The clinical relevance of the luminal vs non-luminal distinction within cHER2+ breast cancer is not new. Two studies have shown that hormone receptor status determined by IHC identifies two main groups of cHER2+ tumors with different survival outcomes (38,39). In the 4-year follow-up of the N9831 and National Surgical Adjuvant Breast and Bowel Project B-31 adjuvant trials of trastuzumab in HER2+ disease (n = 4045), hormone receptor-positive disease was found statistically significantly associated with approximately 40% increased disease-free survival and overall survival, compared to hormone receptor-negative disease (38). This association of hormone receptor status with survival was found to be independent of the main clinical-pathological variables, including trastuzumab administration (38). Similar data was observed in a prospective cohort study of 3394 patients with stage I to III cHER2+ breast cancer from National Comprehensive Cancer Network centers (39). In both studies, hormone receptor-negative disease experienced more cancer relapse in the first 5 years than hormone receptor-positive (38,39). Interestingly, patients with hormone receptor-negative tumors were less likely to experience first recurrence in bone and more likely to recur in brain, compared to patients with hormone receptor-positive tumors (39).
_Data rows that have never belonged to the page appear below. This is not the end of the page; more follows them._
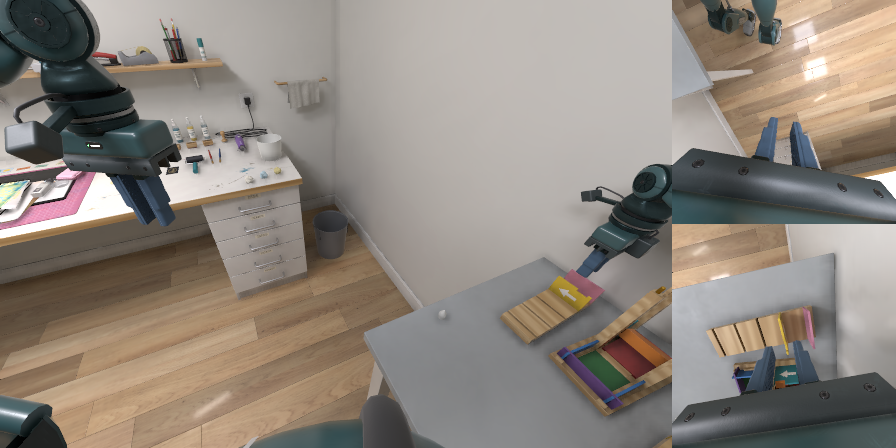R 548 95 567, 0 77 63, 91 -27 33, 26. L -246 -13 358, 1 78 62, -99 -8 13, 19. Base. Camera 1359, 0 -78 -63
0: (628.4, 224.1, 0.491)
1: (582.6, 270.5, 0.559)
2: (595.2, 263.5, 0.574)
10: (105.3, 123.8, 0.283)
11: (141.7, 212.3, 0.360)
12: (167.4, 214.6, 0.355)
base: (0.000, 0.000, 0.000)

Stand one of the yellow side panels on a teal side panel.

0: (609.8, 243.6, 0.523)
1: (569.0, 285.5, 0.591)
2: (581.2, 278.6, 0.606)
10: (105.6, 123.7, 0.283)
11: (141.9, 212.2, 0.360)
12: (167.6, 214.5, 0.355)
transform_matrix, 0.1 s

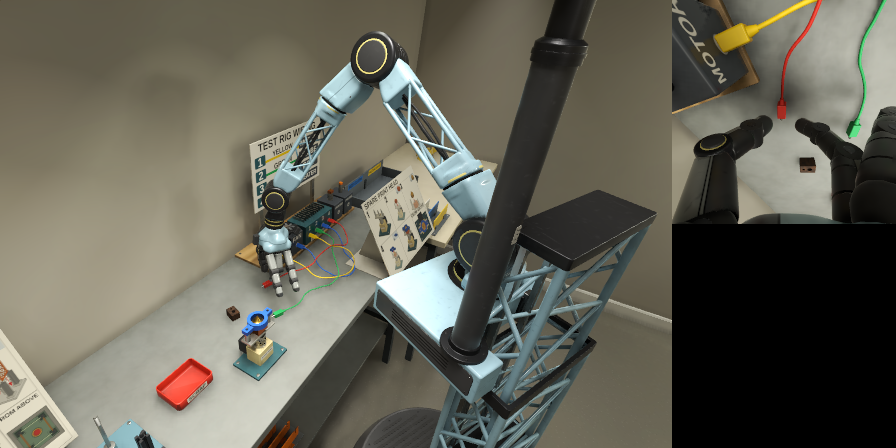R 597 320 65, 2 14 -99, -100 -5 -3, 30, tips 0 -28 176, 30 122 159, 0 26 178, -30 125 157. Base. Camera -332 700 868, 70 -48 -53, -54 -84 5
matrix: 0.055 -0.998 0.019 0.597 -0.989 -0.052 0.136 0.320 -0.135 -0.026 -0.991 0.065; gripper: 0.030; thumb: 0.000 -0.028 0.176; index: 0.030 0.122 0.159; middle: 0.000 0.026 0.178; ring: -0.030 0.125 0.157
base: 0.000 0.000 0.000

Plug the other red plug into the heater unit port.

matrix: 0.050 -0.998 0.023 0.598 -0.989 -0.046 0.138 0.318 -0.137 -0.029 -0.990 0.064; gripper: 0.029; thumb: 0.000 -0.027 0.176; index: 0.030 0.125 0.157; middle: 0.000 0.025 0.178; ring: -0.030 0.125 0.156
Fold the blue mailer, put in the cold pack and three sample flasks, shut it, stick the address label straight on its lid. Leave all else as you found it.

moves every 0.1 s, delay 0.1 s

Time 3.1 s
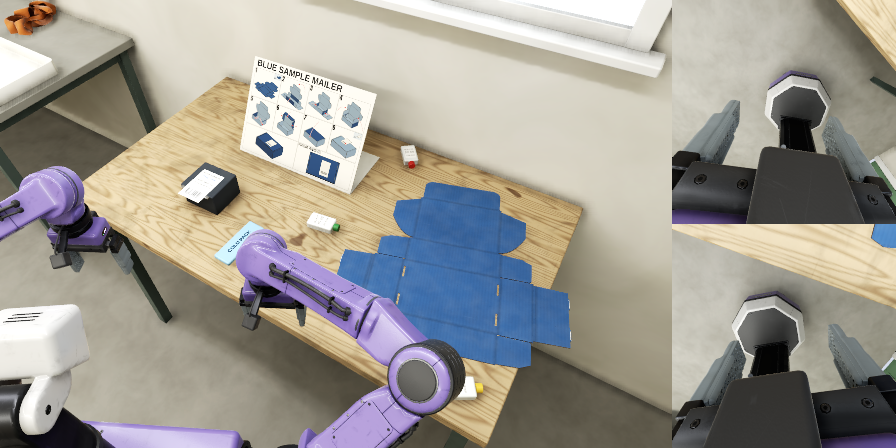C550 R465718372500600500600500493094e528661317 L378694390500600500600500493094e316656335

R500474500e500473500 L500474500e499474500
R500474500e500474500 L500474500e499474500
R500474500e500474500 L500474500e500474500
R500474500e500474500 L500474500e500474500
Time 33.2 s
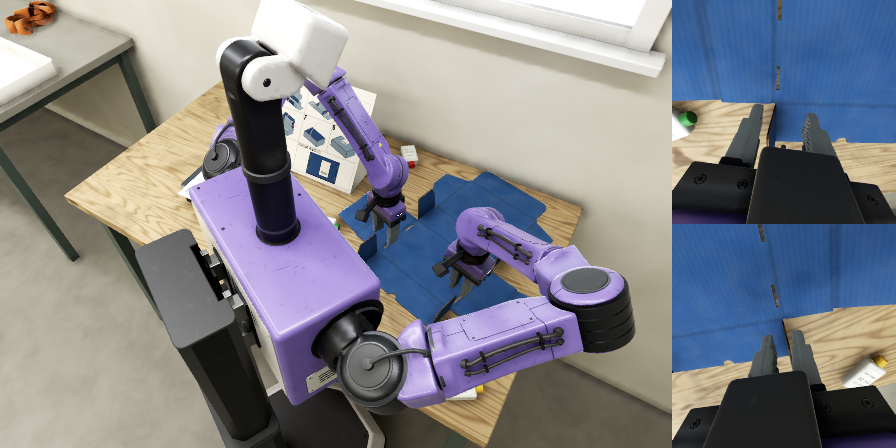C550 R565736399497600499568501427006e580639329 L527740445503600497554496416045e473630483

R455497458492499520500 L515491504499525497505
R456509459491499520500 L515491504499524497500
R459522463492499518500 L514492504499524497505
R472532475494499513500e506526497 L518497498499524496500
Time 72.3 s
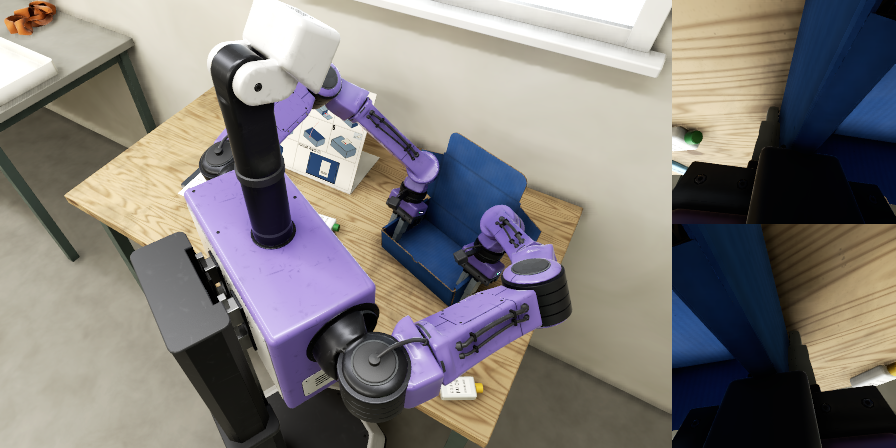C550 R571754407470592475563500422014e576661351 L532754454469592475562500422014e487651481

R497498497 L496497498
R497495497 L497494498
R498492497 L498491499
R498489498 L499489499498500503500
Hormone receptor status in cHER2+ breast cancer is also predictive of pathological complete response (pCR) after neoadjuvant anti-HER2 therapy in combination with chemotherapy across multiple clinical trials (10,40-43). In Neoadjuvant Lapatinib and/or Trastuzumab Treatment Optimisation (NeoALTTO), the pCR rates after paclitaxel in combination with one of the three anti-HER2 regimens (lapatinib, trastuzumab, and lapatinib combined with trastuzumab) were higher in hormone receptor-negative disease compared to hormone receptor-positive disease (42). Although not statistically significant, similar response data has been reported in the Cancer and Leukemia Group B (CALGB) 40601 neoadjuvant trial, which has a similar design to NeoALTTO (42,44). Interestingly, PAM50 data in a subset of samples of the CALGB40601 trial (n = 160) identified all the intrinsic subtypes within HER2+ disease and global pCR rates as 75%, 36%, 35%, and 29% in the HER2E, Basal-like, Luminal A, and Luminal B subtypes, respectively (44). Similar results with the PAM50 predictor were observed in patients with cHER2+ disease treated with neoadjuvant trastuzumab and anthracycline/taxane-based chemotherapy in the neoadjuvant trastuzumab in locally advanced breast cancer trial (45). Overall, these data suggest that within cHER2+ tumors, the HER2E subtype benefits the most from anti-HER2-based chemotherapy.

There are limitations to this study that must be acknowledged. The survival data is derived from one dataset, METABRIC, which is a very large cohort of nearly 2000 tumors that were heterogeneously treated. None received HER2-targeted therapy so the prognostic implications detected represent historical behavior. There is no doubt that modern HER2-targeting changes the natural history of HER2-positive breast cancer. Additional datasets that have RNA-based assays and survival will be needed to confirm the findings related to outcome and will extend this to the impact of HER2 targeting by subtype. Furthermore, the identification of genes that are up- and down-regulated among cHER2-positive breast cancer of various subtypes is intriguing but must be considered exploratory. Fortunately, there are over 1000 patients treated on large cooperative group neoadjuvant studies with RNA-based assays planned that can be used to further and confirm our findings. Although central confirmation of clinical assay status could not be performed in these large merged datasets, it is reassuring that the primary findings by mRNA regarding expression of HER2-related genes, regardless of intrinsic subtype, corresponded with the clinical HER2 status. Finally, it is important to point out that classification of HER2 status based on gene amplification only might miss 5%–8% of tumors that are overexpressing HER2 and that might benefit from anti-HER2 therapies.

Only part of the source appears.